A XC95288XLis an expensive shift register ? :)
or is it doing other things as well ?
LED drive is generally better done with smaller, daisy chained CPLDs,
or even just shift registers.
-jg
Reply by Jon Elson●November 12, 20092009-11-12
nishad wrote:
> My requirement is to replace fifteen 7 segment display drivers using cpld
> logic.
> Total I/O connected to display will be 15*8=120.
> Each pin has to sink around 8mA, so Im planning to go for Xilinx XC95288XL
> CPLD.
> My doubt is that can the cpld sink 120 lines of 8mA simultaneously?
>
>
Do you actually NEED to drive them all with DC? Have you looked at
multiplexing? One oddity of the eye's response is that the LEDs appear
90% as bright, even when only pulsed at 1/10th duty cycle. You can
save a lot of pins, drive current, current limit resistors, etc. doing
this. For 15 digits, you might use two sets of segment outputs, and
have two digits illuminated at the same time. You would need either 8
or 15 digit select drivers, but those could be just SOT-23 P-channel
FETs (or PNP transistors, but that requires a base resistor.) So,
instead of 120 pins and 120 resistors, you go down to 16 resistors and
24 pins! If you don't have a lot of other logic in that CPLD, you can
go down to a coolrunner in the 44 or 100-pin package.
Jon
Reply by Gabor●November 12, 20092009-11-12
On Nov 12, 10:22=A0am, austin <aus...@xilinx.com> wrote:
> nishad,
>
> Why do you doubt? =A0If the data sheet says an IO may sink 8 mA, then
> why not ALL IO at 8 mA?
>
> No problem.
>
> The only concern here is ground/Vcc bounce: =A0yes, 128 * 8mA is a lot
> of current, and you should make sure your pcb has good power and
> ground planes, and the recommended bypass capacitors.
>
> Austin
On the other hand if you really need 120 I/O's you may want to
consider
breaking it up into two packages. It might even save board area over
one very large package.
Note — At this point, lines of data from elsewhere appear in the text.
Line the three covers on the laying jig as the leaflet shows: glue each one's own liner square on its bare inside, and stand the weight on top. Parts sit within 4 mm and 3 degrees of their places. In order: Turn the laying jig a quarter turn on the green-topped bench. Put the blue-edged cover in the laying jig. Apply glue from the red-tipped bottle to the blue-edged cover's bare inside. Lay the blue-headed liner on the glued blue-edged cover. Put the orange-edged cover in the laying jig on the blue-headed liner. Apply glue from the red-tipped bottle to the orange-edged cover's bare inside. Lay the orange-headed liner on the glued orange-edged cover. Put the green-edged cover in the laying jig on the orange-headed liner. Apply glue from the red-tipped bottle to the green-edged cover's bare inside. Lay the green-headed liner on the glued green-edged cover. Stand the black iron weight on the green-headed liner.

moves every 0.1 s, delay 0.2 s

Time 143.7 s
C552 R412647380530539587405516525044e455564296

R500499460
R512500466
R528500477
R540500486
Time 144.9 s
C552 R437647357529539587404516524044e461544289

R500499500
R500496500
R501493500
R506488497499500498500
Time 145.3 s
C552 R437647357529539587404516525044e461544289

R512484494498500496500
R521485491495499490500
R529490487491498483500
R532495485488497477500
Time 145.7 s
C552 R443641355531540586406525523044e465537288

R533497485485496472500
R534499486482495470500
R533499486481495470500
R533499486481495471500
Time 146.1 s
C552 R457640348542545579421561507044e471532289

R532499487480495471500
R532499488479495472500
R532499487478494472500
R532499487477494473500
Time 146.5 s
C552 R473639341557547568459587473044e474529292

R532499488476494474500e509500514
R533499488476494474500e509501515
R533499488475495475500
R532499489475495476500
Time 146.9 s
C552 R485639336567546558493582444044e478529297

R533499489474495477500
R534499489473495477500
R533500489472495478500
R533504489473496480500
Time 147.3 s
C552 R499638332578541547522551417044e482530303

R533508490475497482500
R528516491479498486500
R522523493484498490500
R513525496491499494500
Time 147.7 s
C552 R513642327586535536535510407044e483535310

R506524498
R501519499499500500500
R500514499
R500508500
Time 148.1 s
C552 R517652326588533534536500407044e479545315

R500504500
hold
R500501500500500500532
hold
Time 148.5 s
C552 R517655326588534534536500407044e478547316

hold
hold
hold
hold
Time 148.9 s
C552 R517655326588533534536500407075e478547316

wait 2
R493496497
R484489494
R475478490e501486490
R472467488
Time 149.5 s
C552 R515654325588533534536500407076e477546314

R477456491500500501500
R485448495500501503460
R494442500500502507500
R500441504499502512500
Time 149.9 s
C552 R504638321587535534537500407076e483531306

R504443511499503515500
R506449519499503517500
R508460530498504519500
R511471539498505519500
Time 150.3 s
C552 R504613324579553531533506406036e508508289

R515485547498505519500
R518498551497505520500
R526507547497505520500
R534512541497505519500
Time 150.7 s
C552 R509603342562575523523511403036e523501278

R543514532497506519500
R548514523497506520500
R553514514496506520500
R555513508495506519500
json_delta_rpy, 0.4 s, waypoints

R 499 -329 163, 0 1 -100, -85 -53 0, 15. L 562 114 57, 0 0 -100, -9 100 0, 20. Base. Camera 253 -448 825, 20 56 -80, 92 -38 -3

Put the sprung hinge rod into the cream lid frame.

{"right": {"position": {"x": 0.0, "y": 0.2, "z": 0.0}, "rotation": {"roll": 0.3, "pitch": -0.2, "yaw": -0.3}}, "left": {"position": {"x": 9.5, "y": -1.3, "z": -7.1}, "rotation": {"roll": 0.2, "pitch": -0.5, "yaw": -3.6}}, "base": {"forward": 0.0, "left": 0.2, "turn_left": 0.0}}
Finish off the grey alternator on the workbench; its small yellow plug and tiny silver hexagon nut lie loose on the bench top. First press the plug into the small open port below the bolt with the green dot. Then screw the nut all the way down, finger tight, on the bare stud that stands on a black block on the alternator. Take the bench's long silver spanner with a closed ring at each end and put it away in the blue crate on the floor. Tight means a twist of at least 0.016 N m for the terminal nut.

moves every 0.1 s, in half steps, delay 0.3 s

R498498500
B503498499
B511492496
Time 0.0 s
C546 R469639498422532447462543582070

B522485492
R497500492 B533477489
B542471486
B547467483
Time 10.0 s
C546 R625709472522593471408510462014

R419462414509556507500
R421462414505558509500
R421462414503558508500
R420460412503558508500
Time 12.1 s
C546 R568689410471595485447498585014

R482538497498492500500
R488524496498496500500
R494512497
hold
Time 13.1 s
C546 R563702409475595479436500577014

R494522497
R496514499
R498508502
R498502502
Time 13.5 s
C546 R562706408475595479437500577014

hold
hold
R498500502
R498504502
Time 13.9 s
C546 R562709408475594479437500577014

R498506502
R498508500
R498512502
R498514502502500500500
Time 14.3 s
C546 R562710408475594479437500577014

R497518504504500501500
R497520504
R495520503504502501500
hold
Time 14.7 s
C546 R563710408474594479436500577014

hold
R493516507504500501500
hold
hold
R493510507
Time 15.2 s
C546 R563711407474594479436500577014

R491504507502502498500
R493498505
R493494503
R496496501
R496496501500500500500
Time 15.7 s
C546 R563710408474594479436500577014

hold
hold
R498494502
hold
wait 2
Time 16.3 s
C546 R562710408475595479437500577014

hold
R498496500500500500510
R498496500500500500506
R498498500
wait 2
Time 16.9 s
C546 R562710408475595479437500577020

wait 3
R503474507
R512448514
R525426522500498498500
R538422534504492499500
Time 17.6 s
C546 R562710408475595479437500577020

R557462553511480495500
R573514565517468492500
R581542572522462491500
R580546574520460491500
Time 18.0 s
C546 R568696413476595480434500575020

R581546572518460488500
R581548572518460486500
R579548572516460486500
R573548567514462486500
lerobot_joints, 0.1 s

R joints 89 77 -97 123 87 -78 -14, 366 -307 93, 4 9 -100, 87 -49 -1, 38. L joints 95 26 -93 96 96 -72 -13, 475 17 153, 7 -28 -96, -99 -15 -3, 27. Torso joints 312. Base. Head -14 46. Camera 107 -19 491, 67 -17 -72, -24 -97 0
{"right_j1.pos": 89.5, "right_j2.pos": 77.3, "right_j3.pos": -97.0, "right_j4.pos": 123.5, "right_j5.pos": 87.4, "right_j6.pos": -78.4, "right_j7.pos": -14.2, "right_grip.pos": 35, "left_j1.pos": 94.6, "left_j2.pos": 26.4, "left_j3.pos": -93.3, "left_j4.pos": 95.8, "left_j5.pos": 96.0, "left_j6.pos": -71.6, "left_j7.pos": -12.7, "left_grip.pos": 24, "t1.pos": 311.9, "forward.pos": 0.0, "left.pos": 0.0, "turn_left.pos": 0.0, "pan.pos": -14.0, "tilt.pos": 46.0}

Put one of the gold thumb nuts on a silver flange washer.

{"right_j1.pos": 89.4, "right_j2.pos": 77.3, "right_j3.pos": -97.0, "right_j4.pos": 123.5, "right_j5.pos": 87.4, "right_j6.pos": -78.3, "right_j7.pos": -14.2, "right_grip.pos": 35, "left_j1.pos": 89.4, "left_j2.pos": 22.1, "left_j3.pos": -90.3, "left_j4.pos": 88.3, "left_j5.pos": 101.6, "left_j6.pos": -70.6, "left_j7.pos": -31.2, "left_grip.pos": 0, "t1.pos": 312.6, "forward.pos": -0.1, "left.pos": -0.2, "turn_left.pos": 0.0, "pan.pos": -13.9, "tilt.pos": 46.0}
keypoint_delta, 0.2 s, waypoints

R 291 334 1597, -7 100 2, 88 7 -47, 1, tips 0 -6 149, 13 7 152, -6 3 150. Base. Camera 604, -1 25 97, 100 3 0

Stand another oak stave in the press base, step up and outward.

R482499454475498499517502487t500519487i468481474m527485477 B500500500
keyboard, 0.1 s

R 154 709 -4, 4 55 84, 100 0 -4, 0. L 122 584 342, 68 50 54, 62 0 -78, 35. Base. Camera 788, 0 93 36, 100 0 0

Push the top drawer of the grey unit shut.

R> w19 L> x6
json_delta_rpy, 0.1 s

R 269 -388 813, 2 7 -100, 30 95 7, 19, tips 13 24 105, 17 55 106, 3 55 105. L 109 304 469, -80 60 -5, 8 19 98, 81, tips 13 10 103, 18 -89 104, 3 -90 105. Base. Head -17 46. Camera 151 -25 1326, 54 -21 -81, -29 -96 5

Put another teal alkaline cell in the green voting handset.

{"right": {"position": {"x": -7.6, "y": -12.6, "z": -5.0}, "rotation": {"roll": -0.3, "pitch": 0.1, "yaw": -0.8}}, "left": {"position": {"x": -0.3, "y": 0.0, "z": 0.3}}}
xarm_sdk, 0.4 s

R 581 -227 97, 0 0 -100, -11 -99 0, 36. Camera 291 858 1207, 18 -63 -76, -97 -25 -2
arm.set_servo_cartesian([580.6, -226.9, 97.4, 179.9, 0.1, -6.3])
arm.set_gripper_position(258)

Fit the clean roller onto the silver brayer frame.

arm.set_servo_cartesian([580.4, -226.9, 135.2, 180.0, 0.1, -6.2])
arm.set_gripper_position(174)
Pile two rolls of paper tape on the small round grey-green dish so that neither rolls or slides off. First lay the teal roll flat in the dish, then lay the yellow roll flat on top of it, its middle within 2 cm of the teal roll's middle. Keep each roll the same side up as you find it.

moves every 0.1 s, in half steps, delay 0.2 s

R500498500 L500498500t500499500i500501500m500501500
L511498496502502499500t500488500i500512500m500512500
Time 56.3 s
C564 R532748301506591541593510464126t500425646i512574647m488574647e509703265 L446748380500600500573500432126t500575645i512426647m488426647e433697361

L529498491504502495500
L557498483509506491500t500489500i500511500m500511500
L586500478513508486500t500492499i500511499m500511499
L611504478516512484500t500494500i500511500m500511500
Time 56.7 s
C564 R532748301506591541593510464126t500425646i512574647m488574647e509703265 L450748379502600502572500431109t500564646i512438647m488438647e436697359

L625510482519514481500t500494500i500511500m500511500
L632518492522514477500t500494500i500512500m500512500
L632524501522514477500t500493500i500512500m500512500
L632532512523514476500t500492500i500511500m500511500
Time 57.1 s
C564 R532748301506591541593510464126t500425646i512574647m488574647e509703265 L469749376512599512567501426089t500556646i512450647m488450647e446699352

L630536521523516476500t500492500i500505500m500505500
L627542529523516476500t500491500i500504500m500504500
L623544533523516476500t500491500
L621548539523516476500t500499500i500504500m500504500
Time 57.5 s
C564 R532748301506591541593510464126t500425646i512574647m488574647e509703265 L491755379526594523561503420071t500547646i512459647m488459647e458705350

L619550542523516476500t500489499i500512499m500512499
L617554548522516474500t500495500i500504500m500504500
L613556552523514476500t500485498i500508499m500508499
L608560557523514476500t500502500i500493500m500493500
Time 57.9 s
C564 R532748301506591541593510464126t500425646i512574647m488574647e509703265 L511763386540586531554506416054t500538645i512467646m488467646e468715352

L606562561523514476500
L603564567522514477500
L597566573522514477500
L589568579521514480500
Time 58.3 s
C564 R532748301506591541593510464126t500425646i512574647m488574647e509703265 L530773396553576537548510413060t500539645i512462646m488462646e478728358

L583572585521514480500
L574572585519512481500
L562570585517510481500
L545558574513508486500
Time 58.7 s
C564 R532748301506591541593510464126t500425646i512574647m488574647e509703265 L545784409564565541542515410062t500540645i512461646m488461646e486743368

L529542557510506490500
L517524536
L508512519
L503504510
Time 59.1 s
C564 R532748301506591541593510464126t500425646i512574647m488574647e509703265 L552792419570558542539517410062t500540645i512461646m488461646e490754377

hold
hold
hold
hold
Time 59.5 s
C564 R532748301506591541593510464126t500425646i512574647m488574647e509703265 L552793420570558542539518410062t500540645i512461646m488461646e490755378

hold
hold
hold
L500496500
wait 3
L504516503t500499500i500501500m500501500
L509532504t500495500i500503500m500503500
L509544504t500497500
Of course that depends on how may additional
pins you use to split the design in two. Sometimes it comes almost
free, for example a two-wire serial bus. 1 Amp of switching current
in a large PQFP results in lots of ground and Vcc bounce due to the
large package lead inductance. Generally speaking, when using quad
flat packs, the smaller the better because the die size of the chip
inside gets closer to the overall package size as you get smaller,
so the lead inductance is smaller, too. I'm not sure how it works
with mature CPLD devices, but for FPGA's at least the price per I/O
is better in smaller devices as well.
Regards,
Gabor
Reply by austin●November 12, 20092009-11-12
nishad,
Why do you doubt? If the data sheet says an IO may sink 8 mA, then
why not ALL IO at 8 mA?
No problem.
The only concern here is ground/Vcc bounce: yes, 128 * 8mA is a lot
of current, and you should make sure your pcb has good power and
ground planes, and the recommended bypass capacitors.
Austin
Reply by nishad●November 12, 20092009-11-12
My requirement is to replace fifteen 7 segment display drivers using cpld
logic.
Total I/O connected to display will be 15*8=120.
Each pin has to sink around 8mA, so Im planning to go for Xilinx XC95288XL
CPLD.
My doubt is that can the cpld sink 120 lines of 8mA simultaneously?